Learning Privately from Multiparty Data (1602.03552v1)

Published 10 Feb 2016 in cs.LG and cs.CR

Abstract: Learning a classifier from private data collected by multiple parties is an important problem that has many potential applications. How can we build an accurate and differentially private global classifier by combining locally-trained classifiers from different parties, without access to any party's private data? We propose to transfer the `knowledge' of the local classifier ensemble by first creating labeled data from auxiliary unlabeled data, and then train a global $\epsilon$-differentially private classifier. We show that majority voting is too sensitive and therefore propose a new risk weighted by class probabilities estimated from the ensemble. Relative to a non-private solution, our private solution has a generalization error bounded by $O(\epsilon^{{-2}M^{-2})$} where $M$ is the number of parties. This allows strong privacy without performance loss when $M$ is large, such as in crowdsensing applications. We demonstrate the performance of our method with realistic tasks of activity recognition, network intrusion detection, and malicious URL detection.

Citations (161)

View on Semantic Scholar

Summary

Learning Privately from Multiparty Data

The paper addresses an essential problem in the domain of privacy-preserving machine learning: the creation of an accurate, differentially private global classifier from data collected by multiple parties, each of which maintains the privacy of their own data. Instead of sharing raw data, each party trains a local classifier, and these local classifiers are then used to build a more accurate global classifier.

Methodology

The authors introduce a novel two-step method.

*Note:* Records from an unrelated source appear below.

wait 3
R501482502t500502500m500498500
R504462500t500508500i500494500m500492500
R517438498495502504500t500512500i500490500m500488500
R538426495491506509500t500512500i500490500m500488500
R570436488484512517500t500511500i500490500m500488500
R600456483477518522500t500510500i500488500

The first step involves using a classifier ensemble to generate pseudo-labels for auxiliary unlabeled data. This step facilitates knowledge transfer from the ensemble to these auxiliary samples, effectively acting as a semi-supervised learning process. The second step consists of training a global classifier on the pseudo-labeled data while assuring differential privacy through output perturbation.

The paper illustrates that using majority voting to combine ensemble decisions leads to a sensitivity that compromises differential privacy. To counter this, the authors propose a weighted empirical risk minimization approach that reduces this sensitivity. The weighted loss accounts for the fraction of positive votes among the ensemble, serving as an estimated class probability which makes it less sensitive to individual classifier decisions.

Results and Analysis

The authors demonstrate through realistic tasks such as activity recognition, network intrusion detection, and malicious URL prediction that the proposed method can deliver high accuracy without sacrificing differential privacy. The theoretical results are robust, with a generalization error bound of $O(\epsilon^{-2}M^{-2})$ , where $\epsilon$ denotes the privacy budget and $M$ is the number of parties. This finding highlights that large ensembles can significantly mitigate the performance gap typically associated with privacy constraints and ensure strong privacy protection.

Implications

The proposed approach is flexible, allowing the use of classifiers of various and mixed types. The theoretical analysis confirms that the privacy guarantee extends to all samples of a party, not just a singular sample. Practically, this is advantageous in scenarios such as crowdsensing applications, with large numbers of parties contributing to a detailed privacy-preserving analysis.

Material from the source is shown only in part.